Mamá used to tell me five words to think about when I was losing. Five words that would give me back balance and help me win the game, even if it seemed hopeless.

Breathe.

Analyze.

Adjust.

Focus.

Win.

It’s almost as if she was giving me steps to follow. Breathe to slow my nervous heart. Analyze the game. Adjust according to my analysis. Focus on going through with my new plan. And win.

Simple enough when one looks at it from such a two-dimensional view.

Things are never so easy, though.

“Vamos, mariquita,” Santi calls out before the whole crowd in the Rod Laver Arena goes silent as I prepare to serve.

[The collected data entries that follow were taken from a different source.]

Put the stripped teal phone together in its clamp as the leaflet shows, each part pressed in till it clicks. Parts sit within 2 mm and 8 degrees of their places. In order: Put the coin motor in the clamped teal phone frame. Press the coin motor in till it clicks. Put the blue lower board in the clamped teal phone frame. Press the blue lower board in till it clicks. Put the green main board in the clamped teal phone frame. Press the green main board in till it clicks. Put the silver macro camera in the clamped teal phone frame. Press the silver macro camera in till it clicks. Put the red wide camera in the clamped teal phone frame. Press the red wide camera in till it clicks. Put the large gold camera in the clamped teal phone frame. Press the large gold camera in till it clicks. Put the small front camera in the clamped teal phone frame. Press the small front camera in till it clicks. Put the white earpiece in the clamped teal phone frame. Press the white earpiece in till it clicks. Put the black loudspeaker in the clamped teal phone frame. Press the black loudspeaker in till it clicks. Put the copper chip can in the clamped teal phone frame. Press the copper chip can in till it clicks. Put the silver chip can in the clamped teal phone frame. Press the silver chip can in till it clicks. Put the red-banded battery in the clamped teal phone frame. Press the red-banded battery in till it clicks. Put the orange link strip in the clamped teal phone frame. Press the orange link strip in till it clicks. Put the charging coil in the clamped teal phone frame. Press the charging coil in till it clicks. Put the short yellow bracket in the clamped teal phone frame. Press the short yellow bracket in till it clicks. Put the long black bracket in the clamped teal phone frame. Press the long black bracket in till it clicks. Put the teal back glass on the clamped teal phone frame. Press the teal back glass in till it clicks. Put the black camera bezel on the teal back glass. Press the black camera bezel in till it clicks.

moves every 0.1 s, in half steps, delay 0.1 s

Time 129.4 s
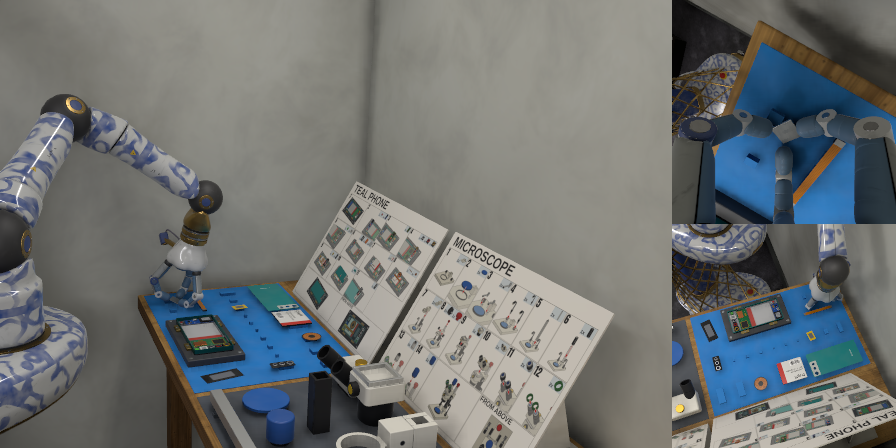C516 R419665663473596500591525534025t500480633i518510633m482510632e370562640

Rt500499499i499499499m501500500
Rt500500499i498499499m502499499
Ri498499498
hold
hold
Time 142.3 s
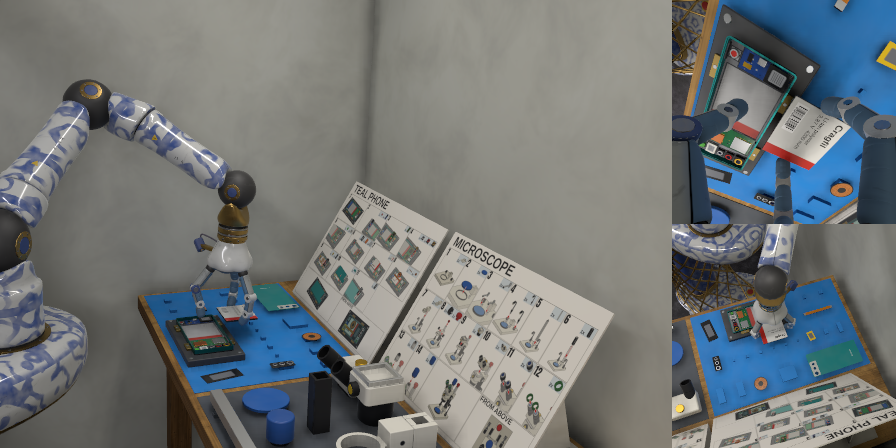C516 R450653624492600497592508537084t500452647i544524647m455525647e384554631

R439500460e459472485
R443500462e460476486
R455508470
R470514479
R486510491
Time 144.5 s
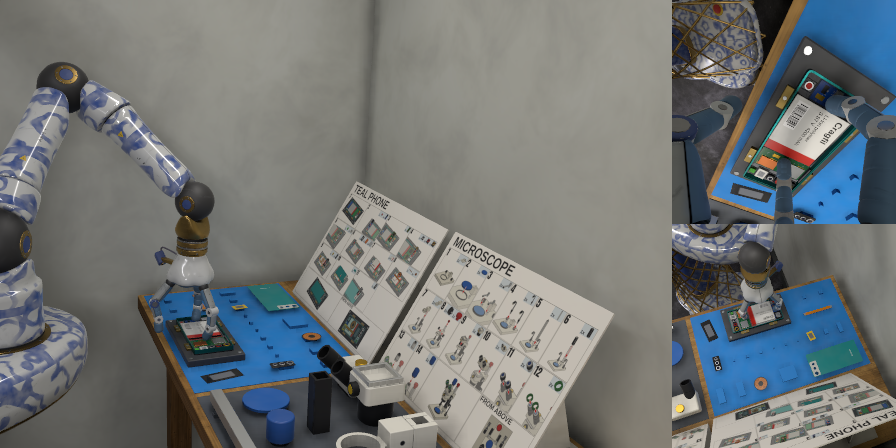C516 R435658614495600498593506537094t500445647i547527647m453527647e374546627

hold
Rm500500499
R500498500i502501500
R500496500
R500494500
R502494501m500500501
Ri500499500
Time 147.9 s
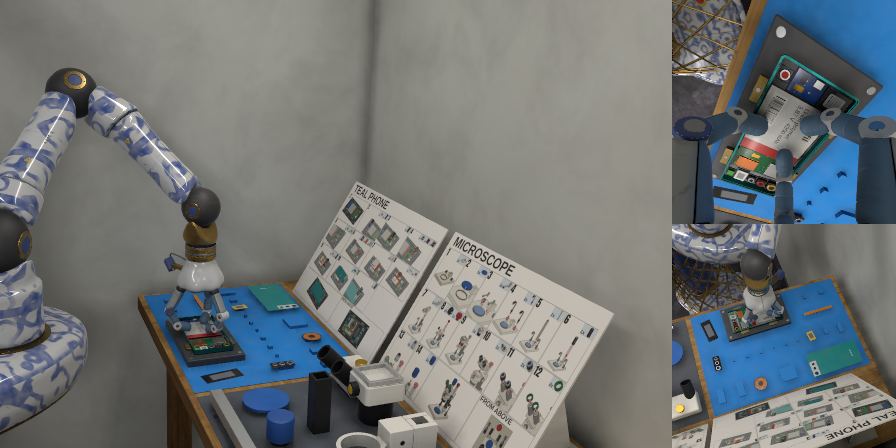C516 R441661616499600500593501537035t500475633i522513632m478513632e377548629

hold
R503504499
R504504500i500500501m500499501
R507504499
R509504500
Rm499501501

My first serve goes too far, which doesn’t help with my whole “recentering” thing because it only makes me feel even less confident. My hands start shaking as I bounce the ball to get ready for my second serve.

It goes out, too.

A double fault is not fucking great at this point in the game. I swallow another wave of tears as I wipe my face with my towel. Love-fifteen.

What a way to start the set.

“Come on, Catalina,” I mumble to myself as I place the towel down again, letting one of the ball kids hand me three more balls. I repeat the same process as earlier, only this time, I don’t care which ball I choose. I pretend like I do for the crowd, but I’m not actually looking.

I don’t know how not to get rattled. It’s always been like this. Sometimes I wonder how I even got the second-place spot in the world rankings, considering how horribly I react once I’m under pressure. Tennis players are taught to deal with these feelings, to ignore the score and go one point at a time.